These conversations usually took place in Rachel’s absence. When Mrs Prime came Rachel would remain long enough to say a word to her, and on the Saturdays would pour out the tea for her and would hand to her the bread-and-butter with the courtesy due to a visitor; but after that she would take herself to her own bedroom, and only come down when Mrs Prime had prepared herself for going. At last, on one of these evenings, there came a proposition from Mrs Prime, that she should return to the cottage, and live again with her mother and sister. She had not said that she had absolutely rejected Mr Prong, but she spoke of her return as though it had become expedient because the cause of her going away had been removed. Very little had been said between her and her mother about Rachel’s love affair, nor was Mrs Prime inclined to say much about it now; but so much as that she did say: “No doubt it’s all over now about that young man, and therefore, if you like it. I don’t see why I shouldn’t come back.”
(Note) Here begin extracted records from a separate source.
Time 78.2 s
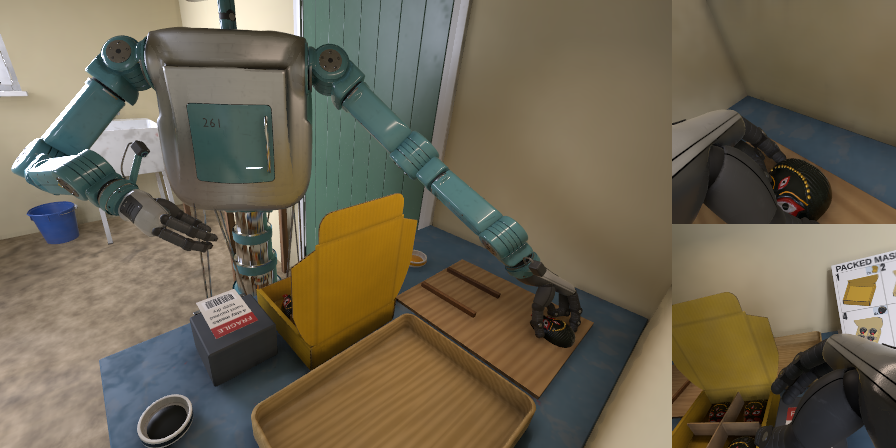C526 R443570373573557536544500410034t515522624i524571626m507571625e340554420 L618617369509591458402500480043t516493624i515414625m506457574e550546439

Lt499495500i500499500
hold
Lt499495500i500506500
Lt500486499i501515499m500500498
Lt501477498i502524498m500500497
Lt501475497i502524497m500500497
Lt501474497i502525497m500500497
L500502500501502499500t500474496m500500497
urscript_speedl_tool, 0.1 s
“I don’t at all know about it’s being all over,” said Mrs Ray, in a hurried quick tone, and as she spoke she blushed with emotion.
“But I suppose it is, mother. From all that I can hear he isn’t thinking of her; and I don’t suppose he ever did much.”
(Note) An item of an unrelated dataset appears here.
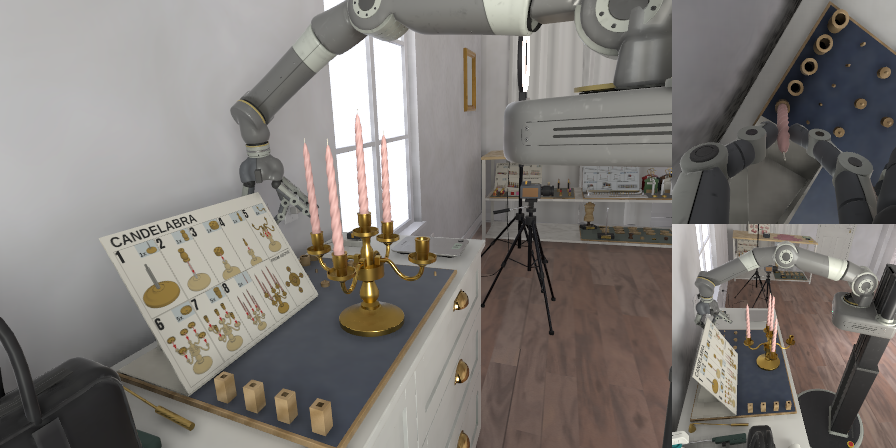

“I don’t know what he’s thinking about, Dorothea; and I ain’t sure that there’s any good talking about it. Besides, if you’re going to have Mr Prong at last —”
“If I did, mother, it needn’t prevent my coming here for a month or two first. It wouldn’t be quite yet certainly — if at all. And I thought that perhaps, if I am going to settle myself in that way, you’d be glad that we should be altogether again for a little while.”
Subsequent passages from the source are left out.